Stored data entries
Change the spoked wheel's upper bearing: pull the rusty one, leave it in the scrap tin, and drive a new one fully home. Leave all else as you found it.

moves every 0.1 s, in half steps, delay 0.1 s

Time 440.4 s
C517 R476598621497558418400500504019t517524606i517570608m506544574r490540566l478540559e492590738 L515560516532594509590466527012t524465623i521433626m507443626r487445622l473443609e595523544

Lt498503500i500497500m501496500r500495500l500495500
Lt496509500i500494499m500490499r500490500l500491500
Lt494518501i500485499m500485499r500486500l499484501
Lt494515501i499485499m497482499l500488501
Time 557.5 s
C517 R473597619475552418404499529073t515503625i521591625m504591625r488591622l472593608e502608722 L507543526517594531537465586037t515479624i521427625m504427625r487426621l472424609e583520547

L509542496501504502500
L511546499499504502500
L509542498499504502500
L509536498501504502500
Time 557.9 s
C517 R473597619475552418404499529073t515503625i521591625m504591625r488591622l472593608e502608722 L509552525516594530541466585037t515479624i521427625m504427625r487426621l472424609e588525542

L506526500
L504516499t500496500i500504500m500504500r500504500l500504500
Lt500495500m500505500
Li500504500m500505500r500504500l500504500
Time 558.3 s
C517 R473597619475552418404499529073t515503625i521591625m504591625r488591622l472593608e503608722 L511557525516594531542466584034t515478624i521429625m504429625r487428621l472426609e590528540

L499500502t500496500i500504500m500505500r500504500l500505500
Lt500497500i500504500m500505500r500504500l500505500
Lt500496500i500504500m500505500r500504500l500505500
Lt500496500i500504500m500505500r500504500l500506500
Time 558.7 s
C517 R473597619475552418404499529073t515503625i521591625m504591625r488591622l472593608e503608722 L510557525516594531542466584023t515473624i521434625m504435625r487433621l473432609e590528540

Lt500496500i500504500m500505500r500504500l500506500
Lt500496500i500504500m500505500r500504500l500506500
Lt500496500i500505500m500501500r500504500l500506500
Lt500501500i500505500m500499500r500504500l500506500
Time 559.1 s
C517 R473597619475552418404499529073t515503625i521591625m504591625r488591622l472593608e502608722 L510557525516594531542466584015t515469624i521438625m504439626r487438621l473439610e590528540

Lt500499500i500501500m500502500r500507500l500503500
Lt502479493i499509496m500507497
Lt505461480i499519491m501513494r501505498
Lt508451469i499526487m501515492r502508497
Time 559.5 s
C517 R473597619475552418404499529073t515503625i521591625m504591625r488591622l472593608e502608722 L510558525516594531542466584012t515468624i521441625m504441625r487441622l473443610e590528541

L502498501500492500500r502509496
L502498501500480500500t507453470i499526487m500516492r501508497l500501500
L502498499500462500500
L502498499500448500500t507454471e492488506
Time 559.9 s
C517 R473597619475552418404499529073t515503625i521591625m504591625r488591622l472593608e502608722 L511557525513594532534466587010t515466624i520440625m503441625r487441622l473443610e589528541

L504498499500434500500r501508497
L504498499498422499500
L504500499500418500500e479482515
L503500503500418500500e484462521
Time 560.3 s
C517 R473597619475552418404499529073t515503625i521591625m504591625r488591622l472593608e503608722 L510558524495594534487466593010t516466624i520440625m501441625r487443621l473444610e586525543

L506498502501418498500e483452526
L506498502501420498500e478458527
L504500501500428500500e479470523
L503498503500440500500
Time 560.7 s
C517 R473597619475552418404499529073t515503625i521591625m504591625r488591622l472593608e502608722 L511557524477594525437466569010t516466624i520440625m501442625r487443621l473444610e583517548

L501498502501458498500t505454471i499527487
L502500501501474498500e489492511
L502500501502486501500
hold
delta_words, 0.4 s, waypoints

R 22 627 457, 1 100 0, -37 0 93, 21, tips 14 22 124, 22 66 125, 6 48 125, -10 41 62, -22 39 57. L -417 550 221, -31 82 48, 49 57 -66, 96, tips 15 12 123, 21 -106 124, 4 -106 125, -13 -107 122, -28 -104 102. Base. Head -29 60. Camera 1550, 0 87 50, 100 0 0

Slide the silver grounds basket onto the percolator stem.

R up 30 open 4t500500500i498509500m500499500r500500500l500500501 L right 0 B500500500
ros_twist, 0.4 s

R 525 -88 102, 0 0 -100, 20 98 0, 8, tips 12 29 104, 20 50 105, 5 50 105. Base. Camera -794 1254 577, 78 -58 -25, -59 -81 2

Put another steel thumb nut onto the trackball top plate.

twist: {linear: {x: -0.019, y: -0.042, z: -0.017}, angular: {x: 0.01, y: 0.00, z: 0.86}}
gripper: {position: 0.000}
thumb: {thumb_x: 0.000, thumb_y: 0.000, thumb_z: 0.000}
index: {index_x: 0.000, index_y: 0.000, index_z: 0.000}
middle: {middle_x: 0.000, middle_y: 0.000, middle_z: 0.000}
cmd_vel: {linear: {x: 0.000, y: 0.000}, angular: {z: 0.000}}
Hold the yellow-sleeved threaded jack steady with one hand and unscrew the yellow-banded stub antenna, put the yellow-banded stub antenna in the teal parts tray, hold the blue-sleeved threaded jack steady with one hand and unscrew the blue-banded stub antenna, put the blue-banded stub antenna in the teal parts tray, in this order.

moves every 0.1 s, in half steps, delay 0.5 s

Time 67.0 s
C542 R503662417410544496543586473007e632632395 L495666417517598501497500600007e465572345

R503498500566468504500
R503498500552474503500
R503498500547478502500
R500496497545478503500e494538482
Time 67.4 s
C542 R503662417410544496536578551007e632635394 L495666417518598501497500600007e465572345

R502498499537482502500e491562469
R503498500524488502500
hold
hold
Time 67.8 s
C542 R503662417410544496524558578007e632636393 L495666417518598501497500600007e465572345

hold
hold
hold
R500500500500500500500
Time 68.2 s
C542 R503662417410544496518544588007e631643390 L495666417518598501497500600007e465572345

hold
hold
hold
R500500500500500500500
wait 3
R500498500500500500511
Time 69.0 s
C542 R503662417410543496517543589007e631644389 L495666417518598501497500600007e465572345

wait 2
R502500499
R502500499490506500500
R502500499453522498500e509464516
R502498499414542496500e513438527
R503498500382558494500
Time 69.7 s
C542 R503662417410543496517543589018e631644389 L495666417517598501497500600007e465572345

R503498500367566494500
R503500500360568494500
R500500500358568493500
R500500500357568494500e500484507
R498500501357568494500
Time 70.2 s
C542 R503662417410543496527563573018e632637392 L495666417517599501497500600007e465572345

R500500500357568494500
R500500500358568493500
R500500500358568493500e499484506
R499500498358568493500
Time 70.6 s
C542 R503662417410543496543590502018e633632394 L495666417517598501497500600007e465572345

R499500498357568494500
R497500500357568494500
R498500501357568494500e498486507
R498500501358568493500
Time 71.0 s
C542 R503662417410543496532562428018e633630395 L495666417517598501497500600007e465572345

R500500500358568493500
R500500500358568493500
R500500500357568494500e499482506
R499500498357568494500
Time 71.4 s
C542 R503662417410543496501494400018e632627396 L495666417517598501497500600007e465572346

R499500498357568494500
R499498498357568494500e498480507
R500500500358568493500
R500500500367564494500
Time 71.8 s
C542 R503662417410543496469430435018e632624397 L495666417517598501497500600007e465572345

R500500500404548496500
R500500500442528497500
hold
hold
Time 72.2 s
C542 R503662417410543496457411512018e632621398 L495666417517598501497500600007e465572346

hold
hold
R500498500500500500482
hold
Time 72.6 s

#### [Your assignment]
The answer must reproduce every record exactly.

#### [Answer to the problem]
Change the spoked wheel's upper bearing: pull the rusty one, leave it in the scrap tin, and drive a new one fully home. Leave all else as you found it.

moves every 0.1 s, in half steps, delay 0.1 s

Time 440.4 s
C517 R476598621497558418400500504019t517524606i517570608m506544574r490540566l478540559e492590738 L515560516532594509590466527012t524465623i521433626m507443626r487445622l473443609e595523544

Lt498503500i500497500m501496500r500495500l500495500
Lt496509500i500494499m500490499r500490500l500491500
Lt494518501i500485499m500485499r500486500l499484501
Lt494515501i499485499m497482499l500488501
Time 557.5 s
C517 R473597619475552418404499529073t515503625i521591625m504591625r488591622l472593608e502608722 L507543526517594531537465586037t515479624i521427625m504427625r487426621l472424609e583520547

L509542496501504502500
L511546499499504502500
L509542498499504502500
L509536498501504502500
Time 557.9 s
C517 R473597619475552418404499529073t515503625i521591625m504591625r488591622l472593608e502608722 L509552525516594530541466585037t515479624i521427625m504427625r487426621l472424609e588525542

L506526500
L504516499t500496500i500504500m500504500r500504500l500504500
Lt500495500m500505500
Li500504500m500505500r500504500l500504500
Time 558.3 s
C517 R473597619475552418404499529073t515503625i521591625m504591625r488591622l472593608e503608722 L511557525516594531542466584034t515478624i521429625m504429625r487428621l472426609e590528540

L499500502t500496500i500504500m500505500r500504500l500505500
Lt500497500i500504500m500505500r500504500l500505500
Lt500496500i500504500m500505500r500504500l500505500
Lt500496500i500504500m500505500r500504500l500506500
Time 558.7 s
C517 R473597619475552418404499529073t515503625i521591625m504591625r488591622l472593608e503608722 L510557525516594531542466584023t515473624i521434625m504435625r487433621l473432609e590528540

Lt500496500i500504500m500505500r500504500l500506500
Lt500496500i500504500m500505500r500504500l500506500
Lt500496500i500505500m500501500r500504500l500506500
Lt500501500i500505500m500499500r500504500l500506500
Time 559.1 s
C517 R473597619475552418404499529073t515503625i521591625m504591625r488591622l472593608e502608722 L510557525516594531542466584015t515469624i521438625m504439626r487438621l473439610e590528540

Lt500499500i500501500m500502500r500507500l500503500
Lt502479493i499509496m500507497
Lt505461480i499519491m501513494r501505498
Lt508451469i499526487m501515492r502508497
Time 559.5 s
C517 R473597619475552418404499529073t515503625i521591625m504591625r488591622l472593608e502608722 L510558525516594531542466584012t515468624i521441625m504441625r487441622l473443610e590528541

L502498501500492500500r502509496
L502498501500480500500t507453470i499526487m500516492r501508497l500501500
L502498499500462500500
L502498499500448500500t507454471e492488506
Time 559.9 s
C517 R473597619475552418404499529073t515503625i521591625m504591625r488591622l472593608e502608722 L511557525513594532534466587010t515466624i520440625m503441625r487441622l473443610e589528541

L504498499500434500500r501508497
L504498499498422499500
L504500499500418500500e479482515
L503500503500418500500e484462521
Time 560.3 s
C517 R473597619475552418404499529073t515503625i521591625m504591625r488591622l472593608e503608722 L510558524495594534487466593010t516466624i520440625m501441625r487443621l473444610e586525543

L506498502501418498500e483452526
L506498502501420498500e478458527
L504500501500428500500e479470523
L503498503500440500500
Time 560.7 s
C517 R473597619475552418404499529073t515503625i521591625m504591625r488591622l472593608e502608722 L511557524477594525437466569010t516466624i520440625m501442625r487443621l473444610e583517548

L501498502501458498500t505454471i499527487
L502500501501474498500e489492511
L502500501502486501500
hold
delta_words, 0.4 s, waypoints

R 22 627 457, 1 100 0, -37 0 93, 21, tips 14 22 124, 22 66 125, 6 48 125, -10 41 62, -22 39 57. L -417 550 221, -31 82 48, 49 57 -66, 96, tips 15 12 123, 21 -106 124, 4 -106 125, -13 -107 122, -28 -104 102. Base. Head -29 60. Camera 1550, 0 87 50, 100 0 0

Slide the silver grounds basket onto the percolator stem.

R up 30 open 4t500500500i498509500m500499500r500500500l500500501 L right 0 B500500500
ros_twist, 0.4 s

R 525 -88 102, 0 0 -100, 20 98 0, 8, tips 12 29 104, 20 50 105, 5 50 105. Base. Camera -794 1254 577, 78 -58 -25, -59 -81 2

Put another steel thumb nut onto the trackball top plate.

twist: {linear: {x: -0.019, y: -0.042, z: -0.017}, angular: {x: 0.01, y: 0.00, z: 0.86}}
gripper: {position: 0.000}
thumb: {thumb_x: 0.000, thumb_y: 0.000, thumb_z: 0.000}
index: {index_x: 0.000, index_y: 0.000, index_z: 0.000}
middle: {middle_x: 0.000, middle_y: 0.000, middle_z: 0.000}
cmd_vel: {linear: {x: 0.000, y: 0.000}, angular: {z: 0.000}}
Hold the yellow-sleeved threaded jack steady with one hand and unscrew the yellow-banded stub antenna, put the yellow-banded stub antenna in the teal parts tray, hold the blue-sleeved threaded jack steady with one hand and unscrew the blue-banded stub antenna, put the blue-banded stub antenna in the teal parts tray, in this order.

moves every 0.1 s, in half steps, delay 0.5 s

Time 67.0 s
C542 R503662417410544496543586473007e632632395 L495666417517598501497500600007e465572345

R503498500566468504500
R503498500552474503500
R503498500547478502500
R500496497545478503500e494538482
Time 67.4 s
C542 R503662417410544496536578551007e632635394 L495666417518598501497500600007e465572345

R502498499537482502500e491562469
R503498500524488502500
hold
hold
Time 67.8 s
C542 R503662417410544496524558578007e632636393 L495666417518598501497500600007e465572345

hold
hold
hold
R500500500500500500500
Time 68.2 s
C542 R503662417410544496518544588007e631643390 L495666417518598501497500600007e465572345

hold
hold
hold
R500500500500500500500
wait 3
R500498500500500500511
Time 69.0 s
C542 R503662417410543496517543589007e631644389 L495666417518598501497500600007e465572345

wait 2
R502500499
R502500499490506500500
R502500499453522498500e509464516
R502498499414542496500e513438527
R503498500382558494500
Time 69.7 s
C542 R503662417410543496517543589018e631644389 L495666417517598501497500600007e465572345

R503498500367566494500
R503500500360568494500
R500500500358568493500
R500500500357568494500e500484507
R498500501357568494500
Time 70.2 s
C542 R503662417410543496527563573018e632637392 L495666417517599501497500600007e465572345

R500500500357568494500
R500500500358568493500
R500500500358568493500e499484506
R499500498358568493500
Time 70.6 s
C542 R503662417410543496543590502018e633632394 L495666417517598501497500600007e465572345

R499500498357568494500
R497500500357568494500
R498500501357568494500e498486507
R498500501358568493500
Time 71.0 s
C542 R503662417410543496532562428018e633630395 L495666417517598501497500600007e465572345

R500500500358568493500
R500500500358568493500
R500500500357568494500e499482506
R499500498357568494500
Time 71.4 s
C542 R503662417410543496501494400018e632627396 L495666417517598501497500600007e465572346

R499500498357568494500
R499498498357568494500e498480507
R500500500358568493500
R500500500367564494500
Time 71.8 s
C542 R503662417410543496469430435018e632624397 L495666417517598501497500600007e465572345

R500500500404548496500
R500500500442528497500
hold
hold
Time 72.2 s
C542 R503662417410543496457411512018e632621398 L495666417517598501497500600007e465572346

hold
hold
R500498500500500500482
hold
Time 72.6 s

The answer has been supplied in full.